In 2015, Sihasin's rock cover of "Winter Wonderland" was included on the album Punk Rock Christmas, released by Cleopatra Records. The song was later used in Hyundai's "Naughty or Nice" ad campaign in 2017.

Sihasin collaborated on The Okee Dokee Brothers' song "Sister Moon and Brother Sun", included on the 2017 album Saddle Up. The album was nominated for best children's album at the 2017 Grammy Awards. Sihasin's album, Fight Like a Woman, was released in 2018 by Tacoho Records, and recorded with producer Ed Stasium. In 2019, the album won "Best Rock Recording" at the Native American Music Awards.

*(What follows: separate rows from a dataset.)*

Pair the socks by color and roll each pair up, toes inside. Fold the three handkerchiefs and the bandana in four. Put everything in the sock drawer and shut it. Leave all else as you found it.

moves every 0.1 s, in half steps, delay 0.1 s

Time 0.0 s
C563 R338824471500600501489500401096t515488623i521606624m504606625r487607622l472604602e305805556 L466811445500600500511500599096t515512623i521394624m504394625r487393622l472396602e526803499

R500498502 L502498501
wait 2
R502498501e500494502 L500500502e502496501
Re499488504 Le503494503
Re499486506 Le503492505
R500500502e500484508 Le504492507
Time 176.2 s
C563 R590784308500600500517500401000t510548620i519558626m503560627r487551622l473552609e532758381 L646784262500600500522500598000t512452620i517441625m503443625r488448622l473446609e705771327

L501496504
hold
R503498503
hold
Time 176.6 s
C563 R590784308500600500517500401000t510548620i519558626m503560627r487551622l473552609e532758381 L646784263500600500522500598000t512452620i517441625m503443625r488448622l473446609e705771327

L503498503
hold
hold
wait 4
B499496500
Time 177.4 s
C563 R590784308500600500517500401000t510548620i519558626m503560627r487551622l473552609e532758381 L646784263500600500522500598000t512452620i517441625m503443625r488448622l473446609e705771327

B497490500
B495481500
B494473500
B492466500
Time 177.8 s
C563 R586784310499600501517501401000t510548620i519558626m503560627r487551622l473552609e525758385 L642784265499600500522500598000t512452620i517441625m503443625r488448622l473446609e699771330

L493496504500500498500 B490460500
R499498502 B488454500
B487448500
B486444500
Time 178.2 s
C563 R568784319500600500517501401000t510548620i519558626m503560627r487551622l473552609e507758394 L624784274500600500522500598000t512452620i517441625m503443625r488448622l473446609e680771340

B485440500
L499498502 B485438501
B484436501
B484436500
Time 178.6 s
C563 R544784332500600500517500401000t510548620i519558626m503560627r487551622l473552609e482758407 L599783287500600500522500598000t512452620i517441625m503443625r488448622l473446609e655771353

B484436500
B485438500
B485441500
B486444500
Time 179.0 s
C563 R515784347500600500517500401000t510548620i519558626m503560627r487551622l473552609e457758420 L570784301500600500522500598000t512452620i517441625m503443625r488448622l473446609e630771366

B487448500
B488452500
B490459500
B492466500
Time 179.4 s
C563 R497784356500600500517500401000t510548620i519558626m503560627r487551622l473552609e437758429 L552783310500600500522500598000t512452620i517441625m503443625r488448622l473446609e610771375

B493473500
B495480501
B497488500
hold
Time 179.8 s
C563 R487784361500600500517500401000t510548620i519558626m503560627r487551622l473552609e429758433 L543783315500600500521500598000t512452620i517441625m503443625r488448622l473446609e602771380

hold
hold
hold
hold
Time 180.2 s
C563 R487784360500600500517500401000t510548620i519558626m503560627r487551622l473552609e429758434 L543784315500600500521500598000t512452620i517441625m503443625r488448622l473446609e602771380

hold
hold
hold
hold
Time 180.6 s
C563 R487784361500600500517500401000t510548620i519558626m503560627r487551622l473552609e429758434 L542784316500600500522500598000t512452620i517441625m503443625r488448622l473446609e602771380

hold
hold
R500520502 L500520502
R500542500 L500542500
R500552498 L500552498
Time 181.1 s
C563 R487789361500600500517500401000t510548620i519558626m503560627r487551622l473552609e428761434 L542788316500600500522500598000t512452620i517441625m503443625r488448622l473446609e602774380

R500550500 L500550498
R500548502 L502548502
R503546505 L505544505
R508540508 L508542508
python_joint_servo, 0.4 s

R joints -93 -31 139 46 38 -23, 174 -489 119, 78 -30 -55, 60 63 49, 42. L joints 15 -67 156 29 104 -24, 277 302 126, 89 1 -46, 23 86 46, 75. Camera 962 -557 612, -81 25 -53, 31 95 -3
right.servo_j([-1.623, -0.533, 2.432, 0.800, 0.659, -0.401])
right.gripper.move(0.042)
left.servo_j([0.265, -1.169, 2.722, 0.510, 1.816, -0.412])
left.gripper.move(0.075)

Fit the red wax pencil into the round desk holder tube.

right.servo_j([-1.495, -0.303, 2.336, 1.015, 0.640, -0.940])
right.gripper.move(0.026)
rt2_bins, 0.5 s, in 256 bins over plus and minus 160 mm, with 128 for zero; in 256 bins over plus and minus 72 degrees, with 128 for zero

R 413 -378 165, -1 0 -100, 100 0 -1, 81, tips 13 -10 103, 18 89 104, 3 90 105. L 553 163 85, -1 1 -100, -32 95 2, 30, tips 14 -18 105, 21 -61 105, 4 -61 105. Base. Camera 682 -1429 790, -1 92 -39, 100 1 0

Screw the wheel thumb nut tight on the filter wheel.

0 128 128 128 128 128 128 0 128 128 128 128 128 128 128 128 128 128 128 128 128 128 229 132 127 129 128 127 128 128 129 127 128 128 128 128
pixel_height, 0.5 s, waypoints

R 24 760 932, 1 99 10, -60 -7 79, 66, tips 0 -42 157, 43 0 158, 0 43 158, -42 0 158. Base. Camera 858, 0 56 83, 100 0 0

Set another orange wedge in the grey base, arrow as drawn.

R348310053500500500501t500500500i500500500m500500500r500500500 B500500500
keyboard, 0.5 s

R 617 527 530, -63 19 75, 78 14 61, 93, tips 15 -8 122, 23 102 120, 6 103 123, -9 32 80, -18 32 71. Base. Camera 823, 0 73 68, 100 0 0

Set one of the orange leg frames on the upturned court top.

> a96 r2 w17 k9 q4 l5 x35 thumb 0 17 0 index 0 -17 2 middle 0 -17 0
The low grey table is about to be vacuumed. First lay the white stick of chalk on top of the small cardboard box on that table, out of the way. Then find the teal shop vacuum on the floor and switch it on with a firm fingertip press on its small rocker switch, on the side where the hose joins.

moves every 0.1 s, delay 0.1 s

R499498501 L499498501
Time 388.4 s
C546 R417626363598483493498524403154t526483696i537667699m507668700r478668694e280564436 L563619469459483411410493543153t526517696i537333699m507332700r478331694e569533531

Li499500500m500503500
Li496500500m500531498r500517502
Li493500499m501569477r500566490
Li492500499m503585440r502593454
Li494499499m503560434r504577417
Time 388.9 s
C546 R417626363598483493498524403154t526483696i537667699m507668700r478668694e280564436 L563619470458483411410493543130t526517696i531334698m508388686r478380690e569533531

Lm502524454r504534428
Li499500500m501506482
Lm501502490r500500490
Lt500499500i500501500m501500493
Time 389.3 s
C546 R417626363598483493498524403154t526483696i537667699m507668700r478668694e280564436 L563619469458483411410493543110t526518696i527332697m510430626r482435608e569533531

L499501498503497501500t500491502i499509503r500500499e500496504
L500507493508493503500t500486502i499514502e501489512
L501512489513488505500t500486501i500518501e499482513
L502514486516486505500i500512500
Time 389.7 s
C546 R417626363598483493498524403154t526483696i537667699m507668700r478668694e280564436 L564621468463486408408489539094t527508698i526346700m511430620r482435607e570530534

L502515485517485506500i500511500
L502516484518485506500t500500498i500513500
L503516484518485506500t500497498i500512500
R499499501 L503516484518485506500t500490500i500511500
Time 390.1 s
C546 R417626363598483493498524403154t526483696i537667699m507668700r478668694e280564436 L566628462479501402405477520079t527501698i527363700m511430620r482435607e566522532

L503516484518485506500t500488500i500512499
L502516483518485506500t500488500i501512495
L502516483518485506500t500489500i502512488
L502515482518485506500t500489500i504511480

During COVID-19, the band switched to performing online to replace in-person tours. In 2020, Sihasin performed as part of the Homegrown Concert series from the Library of Congress, which was streamed online due to the pandemic. In 2021, the band was selected by American Music Abroad, a cultural diplomacy program that shares American music internationally and is sponsored by the U.S. Department of State; as part of the program, they performed through international virtual tours, and they produced a single titled "We the People", which premiered digitally on July 4 in each American embassy.